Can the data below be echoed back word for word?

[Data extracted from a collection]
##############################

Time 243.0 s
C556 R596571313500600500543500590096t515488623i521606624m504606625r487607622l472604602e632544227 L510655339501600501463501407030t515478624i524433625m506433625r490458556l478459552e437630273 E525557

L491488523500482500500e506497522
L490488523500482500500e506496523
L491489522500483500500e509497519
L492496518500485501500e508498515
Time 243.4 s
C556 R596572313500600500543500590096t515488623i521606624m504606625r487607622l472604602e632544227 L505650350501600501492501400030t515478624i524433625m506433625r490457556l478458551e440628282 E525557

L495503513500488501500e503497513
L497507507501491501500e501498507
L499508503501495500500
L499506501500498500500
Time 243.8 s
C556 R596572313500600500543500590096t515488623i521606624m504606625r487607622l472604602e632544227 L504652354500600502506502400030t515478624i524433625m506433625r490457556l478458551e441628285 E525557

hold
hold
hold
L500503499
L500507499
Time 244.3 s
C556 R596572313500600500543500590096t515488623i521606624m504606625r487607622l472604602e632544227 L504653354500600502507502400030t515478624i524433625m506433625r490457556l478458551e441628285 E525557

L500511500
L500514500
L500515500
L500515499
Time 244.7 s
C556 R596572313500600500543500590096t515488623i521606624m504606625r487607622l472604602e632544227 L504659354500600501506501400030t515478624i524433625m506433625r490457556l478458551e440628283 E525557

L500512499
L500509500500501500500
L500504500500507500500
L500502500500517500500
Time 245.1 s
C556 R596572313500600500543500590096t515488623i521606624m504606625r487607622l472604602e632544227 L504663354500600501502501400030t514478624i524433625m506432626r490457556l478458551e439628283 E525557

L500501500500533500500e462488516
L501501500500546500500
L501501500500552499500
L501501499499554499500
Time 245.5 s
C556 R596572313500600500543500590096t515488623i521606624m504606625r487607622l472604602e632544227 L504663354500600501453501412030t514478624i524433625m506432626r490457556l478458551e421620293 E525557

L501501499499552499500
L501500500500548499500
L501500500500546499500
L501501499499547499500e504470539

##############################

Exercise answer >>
Time 243.0 s
C556 R596571313500600500543500590096t515488623i521606624m504606625r487607622l472604602e632544227 L510655339501600501463501407030t515478624i524433625m506433625r490458556l478459552e437630273 E525557

L491488523500482500500e506497522
L490488523500482500500e506496523
L491489522500483500500e509497519
L492496518500485501500e508498515
Time 243.4 s
C556 R596572313500600500543500590096t515488623i521606624m504606625r487607622l472604602e632544227 L505650350501600501492501400030t515478624i524433625m506433625r490457556l478458551e440628282 E525557

L495503513500488501500e503497513
L497507507501491501500e501498507
L499508503501495500500
L499506501500498500500
Time 243.8 s
C556 R596572313500600500543500590096t515488623i521606624m504606625r487607622l472604602e632544227 L504652354500600502506502400030t515478624i524433625m506433625r490457556l478458551e441628285 E525557

hold
hold
hold
L500503499
L500507499
Time 244.3 s
C556 R596572313500600500543500590096t515488623i521606624m504606625r487607622l472604602e632544227 L504653354500600502507502400030t515478624i524433625m506433625r490457556l478458551e441628285 E525557

L500511500
L500514500
L500515500
L500515499
Time 244.7 s
C556 R596572313500600500543500590096t515488623i521606624m504606625r487607622l472604602e632544227 L504659354500600501506501400030t515478624i524433625m506433625r490457556l478458551e440628283 E525557

L500512499
L500509500500501500500
L500504500500507500500
L500502500500517500500
Time 245.1 s
C556 R596572313500600500543500590096t515488623i521606624m504606625r487607622l472604602e632544227 L504663354500600501502501400030t514478624i524433625m506432626r490457556l478458551e439628283 E525557

L500501500500533500500e462488516
L501501500500546500500
L501501500500552499500
L501501499499554499500
Time 245.5 s
C556 R596572313500600500543500590096t515488623i521606624m504606625r487607622l472604602e632544227 L504663354500600501453501412030t514478624i524433625m506432626r490457556l478458551e421620293 E525557

L501501499499552499500
L501500500500548499500
L501500500500546499500
L501501499499547499500e504470539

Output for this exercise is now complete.